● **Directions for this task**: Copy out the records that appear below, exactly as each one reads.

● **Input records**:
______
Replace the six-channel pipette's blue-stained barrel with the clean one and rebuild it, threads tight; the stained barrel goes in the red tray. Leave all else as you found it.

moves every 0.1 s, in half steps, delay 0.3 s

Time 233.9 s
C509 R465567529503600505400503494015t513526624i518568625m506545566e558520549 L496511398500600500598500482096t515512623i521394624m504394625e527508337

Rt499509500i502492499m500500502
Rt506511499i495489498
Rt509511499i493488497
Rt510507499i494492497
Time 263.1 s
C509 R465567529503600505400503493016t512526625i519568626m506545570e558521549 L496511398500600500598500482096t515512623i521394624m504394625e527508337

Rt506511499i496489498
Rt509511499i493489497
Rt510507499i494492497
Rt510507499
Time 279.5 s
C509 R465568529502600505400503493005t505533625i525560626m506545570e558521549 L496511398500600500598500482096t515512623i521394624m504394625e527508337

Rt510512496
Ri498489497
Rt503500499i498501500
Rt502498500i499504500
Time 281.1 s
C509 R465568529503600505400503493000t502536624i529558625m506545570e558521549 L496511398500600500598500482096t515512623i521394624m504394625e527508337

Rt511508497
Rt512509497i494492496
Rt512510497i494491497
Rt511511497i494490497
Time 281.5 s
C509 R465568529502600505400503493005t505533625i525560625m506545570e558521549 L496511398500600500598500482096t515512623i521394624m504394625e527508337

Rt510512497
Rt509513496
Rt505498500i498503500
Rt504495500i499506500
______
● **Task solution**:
Replace the six-channel pipette's blue-stained barrel with the clean one and rebuild it, threads tight; the stained barrel goes in the red tray. Leave all else as you found it.

moves every 0.1 s, in half steps, delay 0.3 s

Time 233.9 s
C509 R465567529503600505400503494015t513526624i518568625m506545566e558520549 L496511398500600500598500482096t515512623i521394624m504394625e527508337

Rt499509500i502492499m500500502
Rt506511499i495489498
Rt509511499i493488497
Rt510507499i494492497
Time 263.1 s
C509 R465567529503600505400503493016t512526625i519568626m506545570e558521549 L496511398500600500598500482096t515512623i521394624m504394625e527508337

Rt506511499i496489498
Rt509511499i493489497
Rt510507499i494492497
Rt510507499
Time 279.5 s
C509 R465568529502600505400503493005t505533625i525560626m506545570e558521549 L496511398500600500598500482096t515512623i521394624m504394625e527508337

Rt510512496
Ri498489497
Rt503500499i498501500
Rt502498500i499504500
Time 281.1 s
C509 R465568529503600505400503493000t502536624i529558625m506545570e558521549 L496511398500600500598500482096t515512623i521394624m504394625e527508337

Rt511508497
Rt512509497i494492496
Rt512510497i494491497
Rt511511497i494490497
Time 281.5 s
C509 R465568529502600505400503493005t505533625i525560625m506545570e558521549 L496511398500600500598500482096t515512623i521394624m504394625e527508337

Rt510512497
Rt509513496
Rt505498500i498503500
Rt504495500i499506500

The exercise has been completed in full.